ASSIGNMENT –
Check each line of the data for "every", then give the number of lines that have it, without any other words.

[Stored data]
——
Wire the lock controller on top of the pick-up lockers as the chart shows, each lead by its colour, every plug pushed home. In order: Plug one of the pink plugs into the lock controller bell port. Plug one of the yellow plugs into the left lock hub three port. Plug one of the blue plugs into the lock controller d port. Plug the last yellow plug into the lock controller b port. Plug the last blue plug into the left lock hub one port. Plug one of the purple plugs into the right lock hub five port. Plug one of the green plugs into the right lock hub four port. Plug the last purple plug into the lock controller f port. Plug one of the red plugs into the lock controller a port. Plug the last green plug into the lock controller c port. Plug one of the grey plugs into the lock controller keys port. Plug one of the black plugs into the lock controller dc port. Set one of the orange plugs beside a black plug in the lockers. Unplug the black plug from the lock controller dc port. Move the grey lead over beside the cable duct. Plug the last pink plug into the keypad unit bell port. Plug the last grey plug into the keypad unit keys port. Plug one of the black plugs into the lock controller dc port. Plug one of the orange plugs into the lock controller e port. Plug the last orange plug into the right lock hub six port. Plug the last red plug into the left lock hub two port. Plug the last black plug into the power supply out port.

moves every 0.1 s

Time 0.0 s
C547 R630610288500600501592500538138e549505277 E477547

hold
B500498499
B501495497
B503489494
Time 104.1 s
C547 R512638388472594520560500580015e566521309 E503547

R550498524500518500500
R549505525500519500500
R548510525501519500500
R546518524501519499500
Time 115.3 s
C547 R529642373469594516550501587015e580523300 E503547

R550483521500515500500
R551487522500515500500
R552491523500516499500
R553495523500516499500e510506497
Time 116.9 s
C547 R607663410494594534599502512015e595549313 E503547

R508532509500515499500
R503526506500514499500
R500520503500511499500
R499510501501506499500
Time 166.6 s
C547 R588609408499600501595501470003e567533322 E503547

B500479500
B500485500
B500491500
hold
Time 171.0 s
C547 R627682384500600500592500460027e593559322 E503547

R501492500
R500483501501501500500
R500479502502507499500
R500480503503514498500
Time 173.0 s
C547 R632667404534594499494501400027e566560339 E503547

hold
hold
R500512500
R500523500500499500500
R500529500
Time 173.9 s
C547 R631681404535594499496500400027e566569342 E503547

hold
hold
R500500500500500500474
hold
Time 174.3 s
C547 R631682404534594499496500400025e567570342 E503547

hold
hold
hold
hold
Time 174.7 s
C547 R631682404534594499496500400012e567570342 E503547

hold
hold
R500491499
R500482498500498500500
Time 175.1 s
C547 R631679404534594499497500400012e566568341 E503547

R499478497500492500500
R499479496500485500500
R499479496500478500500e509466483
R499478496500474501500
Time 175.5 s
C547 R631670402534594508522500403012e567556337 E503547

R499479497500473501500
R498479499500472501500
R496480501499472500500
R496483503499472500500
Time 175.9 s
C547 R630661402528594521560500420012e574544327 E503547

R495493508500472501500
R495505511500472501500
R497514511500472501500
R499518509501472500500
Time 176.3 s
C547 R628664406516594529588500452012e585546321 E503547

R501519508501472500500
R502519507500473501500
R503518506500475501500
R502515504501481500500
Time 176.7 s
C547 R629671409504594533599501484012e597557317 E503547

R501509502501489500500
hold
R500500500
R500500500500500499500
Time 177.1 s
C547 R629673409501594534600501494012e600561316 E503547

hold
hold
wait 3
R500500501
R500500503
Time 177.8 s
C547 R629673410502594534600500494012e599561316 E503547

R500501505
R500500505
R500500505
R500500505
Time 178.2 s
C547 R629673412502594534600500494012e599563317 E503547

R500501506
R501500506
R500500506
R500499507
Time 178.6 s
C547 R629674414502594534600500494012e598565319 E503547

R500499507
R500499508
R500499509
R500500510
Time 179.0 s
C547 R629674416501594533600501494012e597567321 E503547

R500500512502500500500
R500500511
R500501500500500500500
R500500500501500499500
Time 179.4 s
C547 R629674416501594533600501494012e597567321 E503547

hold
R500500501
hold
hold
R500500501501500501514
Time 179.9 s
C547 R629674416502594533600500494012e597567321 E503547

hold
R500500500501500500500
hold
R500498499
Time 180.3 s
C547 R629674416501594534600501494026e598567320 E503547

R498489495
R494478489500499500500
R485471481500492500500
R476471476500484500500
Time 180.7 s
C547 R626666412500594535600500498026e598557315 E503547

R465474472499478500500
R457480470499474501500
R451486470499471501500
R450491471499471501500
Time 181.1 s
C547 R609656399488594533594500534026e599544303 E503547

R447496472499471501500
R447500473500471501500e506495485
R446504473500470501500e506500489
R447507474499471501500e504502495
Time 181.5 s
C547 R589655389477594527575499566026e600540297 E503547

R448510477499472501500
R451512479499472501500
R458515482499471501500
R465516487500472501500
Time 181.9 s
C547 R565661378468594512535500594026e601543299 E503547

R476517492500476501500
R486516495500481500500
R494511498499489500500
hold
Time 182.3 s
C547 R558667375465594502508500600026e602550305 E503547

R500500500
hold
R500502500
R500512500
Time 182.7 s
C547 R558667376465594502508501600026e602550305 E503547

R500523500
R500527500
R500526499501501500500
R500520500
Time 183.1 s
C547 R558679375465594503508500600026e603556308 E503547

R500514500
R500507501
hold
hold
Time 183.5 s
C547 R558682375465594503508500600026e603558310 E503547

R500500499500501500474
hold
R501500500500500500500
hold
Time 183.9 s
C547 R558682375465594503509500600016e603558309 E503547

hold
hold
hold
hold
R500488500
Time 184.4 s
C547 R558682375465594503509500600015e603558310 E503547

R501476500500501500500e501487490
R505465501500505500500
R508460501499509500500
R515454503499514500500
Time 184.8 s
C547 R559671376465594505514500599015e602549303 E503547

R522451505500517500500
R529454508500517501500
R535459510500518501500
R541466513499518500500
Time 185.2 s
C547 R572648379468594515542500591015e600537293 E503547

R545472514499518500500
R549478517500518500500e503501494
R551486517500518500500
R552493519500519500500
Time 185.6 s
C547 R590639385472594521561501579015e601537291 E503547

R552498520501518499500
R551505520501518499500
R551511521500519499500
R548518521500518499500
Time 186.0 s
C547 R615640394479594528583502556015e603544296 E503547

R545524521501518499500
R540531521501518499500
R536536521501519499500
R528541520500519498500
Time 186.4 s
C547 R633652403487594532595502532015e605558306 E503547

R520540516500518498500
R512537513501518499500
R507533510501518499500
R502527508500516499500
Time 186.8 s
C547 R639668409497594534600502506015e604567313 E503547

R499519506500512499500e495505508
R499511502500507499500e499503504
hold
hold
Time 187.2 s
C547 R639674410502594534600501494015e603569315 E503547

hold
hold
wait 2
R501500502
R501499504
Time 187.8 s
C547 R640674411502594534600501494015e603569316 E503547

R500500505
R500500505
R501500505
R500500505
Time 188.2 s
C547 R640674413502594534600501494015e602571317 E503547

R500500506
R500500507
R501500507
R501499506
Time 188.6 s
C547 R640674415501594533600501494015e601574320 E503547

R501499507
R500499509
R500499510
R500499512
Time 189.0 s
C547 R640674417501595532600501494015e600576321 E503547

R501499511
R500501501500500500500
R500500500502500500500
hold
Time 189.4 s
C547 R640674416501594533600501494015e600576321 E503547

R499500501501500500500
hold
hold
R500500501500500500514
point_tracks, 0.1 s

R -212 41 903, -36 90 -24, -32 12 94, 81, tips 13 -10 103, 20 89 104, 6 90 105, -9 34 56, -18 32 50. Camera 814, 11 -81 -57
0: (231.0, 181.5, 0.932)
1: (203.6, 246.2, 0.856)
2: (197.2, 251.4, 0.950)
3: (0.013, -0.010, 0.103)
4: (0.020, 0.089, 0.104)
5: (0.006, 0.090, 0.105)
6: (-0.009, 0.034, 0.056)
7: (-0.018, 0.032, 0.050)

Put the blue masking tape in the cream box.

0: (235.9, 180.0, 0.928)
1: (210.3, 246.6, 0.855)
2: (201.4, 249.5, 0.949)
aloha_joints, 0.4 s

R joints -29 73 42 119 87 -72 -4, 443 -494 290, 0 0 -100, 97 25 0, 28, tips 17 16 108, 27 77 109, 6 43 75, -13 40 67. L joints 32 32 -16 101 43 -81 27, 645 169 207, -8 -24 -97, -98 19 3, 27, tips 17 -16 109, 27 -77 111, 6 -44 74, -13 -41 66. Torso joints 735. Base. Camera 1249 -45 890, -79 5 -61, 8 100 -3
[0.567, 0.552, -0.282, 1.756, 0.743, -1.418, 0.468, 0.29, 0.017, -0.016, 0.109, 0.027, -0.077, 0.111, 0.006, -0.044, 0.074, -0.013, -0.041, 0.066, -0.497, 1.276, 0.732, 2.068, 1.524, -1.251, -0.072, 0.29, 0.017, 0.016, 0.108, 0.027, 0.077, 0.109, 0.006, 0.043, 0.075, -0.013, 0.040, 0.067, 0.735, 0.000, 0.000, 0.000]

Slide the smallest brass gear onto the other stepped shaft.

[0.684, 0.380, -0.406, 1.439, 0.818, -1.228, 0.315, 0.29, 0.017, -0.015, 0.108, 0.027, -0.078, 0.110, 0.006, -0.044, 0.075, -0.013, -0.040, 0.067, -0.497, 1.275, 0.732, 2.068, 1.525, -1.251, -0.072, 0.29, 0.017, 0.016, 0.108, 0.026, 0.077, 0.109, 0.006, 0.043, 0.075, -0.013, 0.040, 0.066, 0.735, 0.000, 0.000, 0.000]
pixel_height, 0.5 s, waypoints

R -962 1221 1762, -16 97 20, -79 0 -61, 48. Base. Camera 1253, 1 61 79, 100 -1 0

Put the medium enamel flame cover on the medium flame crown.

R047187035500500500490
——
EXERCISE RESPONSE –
2